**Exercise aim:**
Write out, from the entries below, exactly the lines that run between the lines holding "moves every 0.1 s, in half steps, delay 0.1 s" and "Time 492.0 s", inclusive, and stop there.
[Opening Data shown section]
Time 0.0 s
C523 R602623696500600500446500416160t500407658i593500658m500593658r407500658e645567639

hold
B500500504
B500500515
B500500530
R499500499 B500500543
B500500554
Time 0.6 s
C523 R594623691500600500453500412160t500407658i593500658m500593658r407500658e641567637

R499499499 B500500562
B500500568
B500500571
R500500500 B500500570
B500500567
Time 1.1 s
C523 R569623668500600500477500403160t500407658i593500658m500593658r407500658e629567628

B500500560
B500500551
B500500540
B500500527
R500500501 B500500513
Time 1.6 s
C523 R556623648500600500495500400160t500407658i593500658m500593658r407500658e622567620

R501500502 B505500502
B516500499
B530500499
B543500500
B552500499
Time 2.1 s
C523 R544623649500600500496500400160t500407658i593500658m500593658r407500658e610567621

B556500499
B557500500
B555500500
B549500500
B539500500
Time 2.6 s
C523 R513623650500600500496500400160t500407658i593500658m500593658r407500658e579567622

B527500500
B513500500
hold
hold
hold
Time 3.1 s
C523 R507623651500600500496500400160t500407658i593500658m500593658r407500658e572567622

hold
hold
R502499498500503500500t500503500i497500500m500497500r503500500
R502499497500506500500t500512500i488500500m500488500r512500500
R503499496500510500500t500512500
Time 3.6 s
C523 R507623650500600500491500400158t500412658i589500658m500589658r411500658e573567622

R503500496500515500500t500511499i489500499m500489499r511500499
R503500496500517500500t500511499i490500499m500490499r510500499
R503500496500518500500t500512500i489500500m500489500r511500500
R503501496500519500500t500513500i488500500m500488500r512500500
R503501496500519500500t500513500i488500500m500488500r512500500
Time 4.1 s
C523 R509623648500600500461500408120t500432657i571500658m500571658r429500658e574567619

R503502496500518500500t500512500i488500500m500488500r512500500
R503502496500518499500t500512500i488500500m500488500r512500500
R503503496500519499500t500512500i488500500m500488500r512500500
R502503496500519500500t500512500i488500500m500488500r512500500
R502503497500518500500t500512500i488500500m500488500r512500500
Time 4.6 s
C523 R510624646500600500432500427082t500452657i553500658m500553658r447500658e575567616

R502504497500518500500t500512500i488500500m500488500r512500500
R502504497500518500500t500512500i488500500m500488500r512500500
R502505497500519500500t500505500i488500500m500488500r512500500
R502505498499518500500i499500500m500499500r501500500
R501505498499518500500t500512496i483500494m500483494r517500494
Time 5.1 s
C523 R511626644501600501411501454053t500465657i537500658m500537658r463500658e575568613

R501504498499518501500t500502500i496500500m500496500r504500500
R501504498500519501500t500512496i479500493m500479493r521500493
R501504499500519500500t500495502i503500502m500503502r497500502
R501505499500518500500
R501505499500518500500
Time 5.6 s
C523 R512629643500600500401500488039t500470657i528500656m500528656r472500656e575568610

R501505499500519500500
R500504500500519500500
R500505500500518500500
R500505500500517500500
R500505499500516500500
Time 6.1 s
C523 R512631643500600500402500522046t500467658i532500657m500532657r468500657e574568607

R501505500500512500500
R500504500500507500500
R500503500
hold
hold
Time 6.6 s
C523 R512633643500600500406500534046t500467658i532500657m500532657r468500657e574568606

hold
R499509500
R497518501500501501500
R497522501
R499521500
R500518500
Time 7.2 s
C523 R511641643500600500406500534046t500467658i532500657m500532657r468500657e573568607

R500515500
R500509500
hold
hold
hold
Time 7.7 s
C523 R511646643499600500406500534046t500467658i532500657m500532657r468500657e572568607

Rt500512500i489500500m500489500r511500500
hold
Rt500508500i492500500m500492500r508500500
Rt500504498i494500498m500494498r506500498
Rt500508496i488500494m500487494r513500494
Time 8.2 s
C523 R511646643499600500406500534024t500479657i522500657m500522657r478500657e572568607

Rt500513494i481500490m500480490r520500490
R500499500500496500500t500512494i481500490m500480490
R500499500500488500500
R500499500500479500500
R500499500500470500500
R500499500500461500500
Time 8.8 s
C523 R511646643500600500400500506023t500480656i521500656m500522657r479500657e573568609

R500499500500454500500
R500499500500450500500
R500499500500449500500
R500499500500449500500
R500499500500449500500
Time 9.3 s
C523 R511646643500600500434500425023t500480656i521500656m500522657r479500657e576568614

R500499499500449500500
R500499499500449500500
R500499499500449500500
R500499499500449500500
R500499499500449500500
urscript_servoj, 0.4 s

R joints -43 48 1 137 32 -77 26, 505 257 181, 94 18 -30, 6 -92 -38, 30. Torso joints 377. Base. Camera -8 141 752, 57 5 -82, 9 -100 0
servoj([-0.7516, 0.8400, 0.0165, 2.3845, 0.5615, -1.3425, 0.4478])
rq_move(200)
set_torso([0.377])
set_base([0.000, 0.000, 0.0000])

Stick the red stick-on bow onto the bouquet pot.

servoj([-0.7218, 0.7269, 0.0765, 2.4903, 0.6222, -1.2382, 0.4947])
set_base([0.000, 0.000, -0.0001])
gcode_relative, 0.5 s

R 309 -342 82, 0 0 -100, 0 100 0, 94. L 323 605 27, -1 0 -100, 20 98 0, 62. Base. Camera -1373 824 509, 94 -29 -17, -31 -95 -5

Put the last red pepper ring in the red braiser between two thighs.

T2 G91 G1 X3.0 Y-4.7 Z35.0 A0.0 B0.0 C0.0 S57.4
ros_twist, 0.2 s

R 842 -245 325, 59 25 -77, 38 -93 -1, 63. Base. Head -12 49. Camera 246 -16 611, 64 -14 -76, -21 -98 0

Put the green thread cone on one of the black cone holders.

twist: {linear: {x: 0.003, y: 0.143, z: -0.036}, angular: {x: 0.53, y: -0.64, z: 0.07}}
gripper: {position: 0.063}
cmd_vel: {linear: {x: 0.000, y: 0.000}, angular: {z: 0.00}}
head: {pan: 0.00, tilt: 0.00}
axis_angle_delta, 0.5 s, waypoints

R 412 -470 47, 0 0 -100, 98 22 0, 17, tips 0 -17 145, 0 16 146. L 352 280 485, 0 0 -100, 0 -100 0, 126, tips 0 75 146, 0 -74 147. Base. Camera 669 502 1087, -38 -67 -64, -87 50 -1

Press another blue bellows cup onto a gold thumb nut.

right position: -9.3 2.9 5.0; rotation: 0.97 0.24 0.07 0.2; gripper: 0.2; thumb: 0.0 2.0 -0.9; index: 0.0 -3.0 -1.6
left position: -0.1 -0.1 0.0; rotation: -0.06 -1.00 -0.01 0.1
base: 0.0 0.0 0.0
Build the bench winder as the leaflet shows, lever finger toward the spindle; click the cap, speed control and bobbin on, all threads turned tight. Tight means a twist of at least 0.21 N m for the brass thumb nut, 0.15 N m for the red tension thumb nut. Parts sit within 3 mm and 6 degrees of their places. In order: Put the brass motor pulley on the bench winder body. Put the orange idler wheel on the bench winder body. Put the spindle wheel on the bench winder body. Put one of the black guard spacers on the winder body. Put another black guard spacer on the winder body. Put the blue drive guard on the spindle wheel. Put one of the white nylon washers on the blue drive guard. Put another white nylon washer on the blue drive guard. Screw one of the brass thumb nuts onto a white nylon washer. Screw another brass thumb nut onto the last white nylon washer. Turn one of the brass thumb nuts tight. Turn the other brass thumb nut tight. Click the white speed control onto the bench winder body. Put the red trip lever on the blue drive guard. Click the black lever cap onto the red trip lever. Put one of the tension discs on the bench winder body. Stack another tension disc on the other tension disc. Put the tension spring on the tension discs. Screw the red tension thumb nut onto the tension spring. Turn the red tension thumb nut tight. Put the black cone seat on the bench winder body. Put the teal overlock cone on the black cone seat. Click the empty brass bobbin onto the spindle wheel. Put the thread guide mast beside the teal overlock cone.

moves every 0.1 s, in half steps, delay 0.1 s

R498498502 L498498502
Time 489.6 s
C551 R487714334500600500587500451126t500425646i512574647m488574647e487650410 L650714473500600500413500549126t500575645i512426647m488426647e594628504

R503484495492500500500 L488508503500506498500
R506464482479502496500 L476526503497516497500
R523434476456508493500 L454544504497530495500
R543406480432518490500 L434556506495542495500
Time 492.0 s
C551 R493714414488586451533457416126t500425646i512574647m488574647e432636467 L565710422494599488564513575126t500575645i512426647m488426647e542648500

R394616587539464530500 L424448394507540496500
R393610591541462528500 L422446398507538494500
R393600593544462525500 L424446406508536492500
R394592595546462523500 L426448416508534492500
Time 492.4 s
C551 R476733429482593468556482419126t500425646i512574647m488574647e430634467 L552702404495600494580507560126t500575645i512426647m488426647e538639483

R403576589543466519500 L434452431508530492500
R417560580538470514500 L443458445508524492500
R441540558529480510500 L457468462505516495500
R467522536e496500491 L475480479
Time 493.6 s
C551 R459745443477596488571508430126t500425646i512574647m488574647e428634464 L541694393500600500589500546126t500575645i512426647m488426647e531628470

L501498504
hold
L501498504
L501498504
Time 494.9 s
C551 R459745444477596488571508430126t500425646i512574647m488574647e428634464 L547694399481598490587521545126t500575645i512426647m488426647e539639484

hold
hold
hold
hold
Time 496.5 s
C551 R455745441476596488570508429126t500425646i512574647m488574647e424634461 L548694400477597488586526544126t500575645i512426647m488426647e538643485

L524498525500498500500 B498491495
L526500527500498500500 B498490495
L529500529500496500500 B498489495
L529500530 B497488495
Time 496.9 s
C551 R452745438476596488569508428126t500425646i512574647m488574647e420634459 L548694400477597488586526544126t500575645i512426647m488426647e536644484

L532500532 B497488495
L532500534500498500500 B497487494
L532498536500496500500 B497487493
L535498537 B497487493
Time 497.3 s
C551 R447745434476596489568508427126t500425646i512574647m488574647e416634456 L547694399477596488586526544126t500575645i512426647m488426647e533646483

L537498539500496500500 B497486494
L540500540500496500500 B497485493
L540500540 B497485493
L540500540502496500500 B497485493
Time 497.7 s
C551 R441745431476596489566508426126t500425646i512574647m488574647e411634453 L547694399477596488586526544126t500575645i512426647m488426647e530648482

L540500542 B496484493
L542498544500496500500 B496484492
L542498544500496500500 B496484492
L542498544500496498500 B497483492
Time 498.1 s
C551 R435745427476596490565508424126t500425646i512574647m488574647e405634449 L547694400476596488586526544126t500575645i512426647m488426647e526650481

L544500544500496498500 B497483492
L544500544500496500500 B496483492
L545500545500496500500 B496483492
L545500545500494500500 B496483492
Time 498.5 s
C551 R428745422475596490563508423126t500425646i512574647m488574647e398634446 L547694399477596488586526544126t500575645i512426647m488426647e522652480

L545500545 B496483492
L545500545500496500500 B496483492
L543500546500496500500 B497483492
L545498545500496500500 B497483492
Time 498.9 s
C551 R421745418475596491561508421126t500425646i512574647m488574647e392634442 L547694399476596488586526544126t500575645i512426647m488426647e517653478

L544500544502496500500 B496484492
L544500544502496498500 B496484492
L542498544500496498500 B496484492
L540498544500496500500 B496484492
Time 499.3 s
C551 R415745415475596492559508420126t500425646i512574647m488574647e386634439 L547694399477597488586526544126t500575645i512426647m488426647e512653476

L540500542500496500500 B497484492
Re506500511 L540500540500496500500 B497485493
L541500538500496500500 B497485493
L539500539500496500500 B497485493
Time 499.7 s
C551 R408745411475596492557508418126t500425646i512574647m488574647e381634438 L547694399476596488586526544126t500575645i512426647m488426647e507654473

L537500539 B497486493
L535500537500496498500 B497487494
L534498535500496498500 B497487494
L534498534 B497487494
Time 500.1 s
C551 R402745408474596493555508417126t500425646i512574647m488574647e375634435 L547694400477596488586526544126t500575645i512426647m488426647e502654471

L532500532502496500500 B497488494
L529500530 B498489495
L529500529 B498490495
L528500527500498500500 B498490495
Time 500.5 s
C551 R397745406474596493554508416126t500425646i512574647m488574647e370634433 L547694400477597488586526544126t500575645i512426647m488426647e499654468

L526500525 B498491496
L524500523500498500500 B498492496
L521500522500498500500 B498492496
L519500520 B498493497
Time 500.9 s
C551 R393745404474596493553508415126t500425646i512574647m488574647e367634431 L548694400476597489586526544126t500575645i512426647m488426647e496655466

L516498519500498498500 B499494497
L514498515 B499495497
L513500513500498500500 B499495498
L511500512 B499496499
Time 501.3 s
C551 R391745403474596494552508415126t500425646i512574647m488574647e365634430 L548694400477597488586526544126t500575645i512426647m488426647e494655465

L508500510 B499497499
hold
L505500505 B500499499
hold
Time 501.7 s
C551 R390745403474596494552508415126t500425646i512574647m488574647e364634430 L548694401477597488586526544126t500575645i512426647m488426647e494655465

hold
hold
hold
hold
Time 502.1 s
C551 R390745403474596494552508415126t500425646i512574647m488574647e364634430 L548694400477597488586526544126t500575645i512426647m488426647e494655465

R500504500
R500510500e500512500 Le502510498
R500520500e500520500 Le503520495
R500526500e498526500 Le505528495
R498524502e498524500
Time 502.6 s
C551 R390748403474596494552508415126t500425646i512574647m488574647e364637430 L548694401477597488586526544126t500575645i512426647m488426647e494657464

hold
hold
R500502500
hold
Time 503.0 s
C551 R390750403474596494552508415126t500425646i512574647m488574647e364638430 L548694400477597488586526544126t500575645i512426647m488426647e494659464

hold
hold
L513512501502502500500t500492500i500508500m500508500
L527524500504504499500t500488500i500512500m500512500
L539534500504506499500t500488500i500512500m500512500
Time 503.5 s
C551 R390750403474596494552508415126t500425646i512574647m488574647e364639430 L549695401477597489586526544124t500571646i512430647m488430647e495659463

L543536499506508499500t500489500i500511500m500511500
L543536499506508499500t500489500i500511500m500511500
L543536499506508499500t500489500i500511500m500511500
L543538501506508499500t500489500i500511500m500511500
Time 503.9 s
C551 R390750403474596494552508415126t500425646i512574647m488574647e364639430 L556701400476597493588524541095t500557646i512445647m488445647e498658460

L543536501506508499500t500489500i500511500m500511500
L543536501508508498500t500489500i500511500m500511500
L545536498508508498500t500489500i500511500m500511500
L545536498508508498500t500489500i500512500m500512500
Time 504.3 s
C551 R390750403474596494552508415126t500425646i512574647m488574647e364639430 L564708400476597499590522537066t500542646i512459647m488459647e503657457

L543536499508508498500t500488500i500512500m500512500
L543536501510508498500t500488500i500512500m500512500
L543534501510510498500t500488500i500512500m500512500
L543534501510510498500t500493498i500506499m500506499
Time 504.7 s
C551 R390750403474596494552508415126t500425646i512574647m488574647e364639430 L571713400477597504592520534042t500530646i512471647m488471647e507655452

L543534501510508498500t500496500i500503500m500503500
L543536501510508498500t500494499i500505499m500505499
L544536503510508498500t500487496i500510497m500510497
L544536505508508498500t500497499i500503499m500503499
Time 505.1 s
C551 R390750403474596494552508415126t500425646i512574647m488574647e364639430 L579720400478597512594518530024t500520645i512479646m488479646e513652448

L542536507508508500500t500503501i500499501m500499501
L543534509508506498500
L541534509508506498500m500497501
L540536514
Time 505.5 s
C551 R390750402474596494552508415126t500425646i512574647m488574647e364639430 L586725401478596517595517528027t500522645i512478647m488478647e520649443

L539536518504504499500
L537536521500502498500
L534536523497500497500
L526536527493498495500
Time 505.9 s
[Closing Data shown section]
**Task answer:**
moves every 0.1 s, in half steps, delay 0.1 s

R498498502 L498498502
Time 489.6 s
C551 R487714334500600500587500451126t500425646i512574647m488574647e487650410 L650714473500600500413500549126t500575645i512426647m488426647e594628504

R503484495492500500500 L488508503500506498500
R506464482479502496500 L476526503497516497500
R523434476456508493500 L454544504497530495500
R543406480432518490500 L434556506495542495500
Time 492.0 s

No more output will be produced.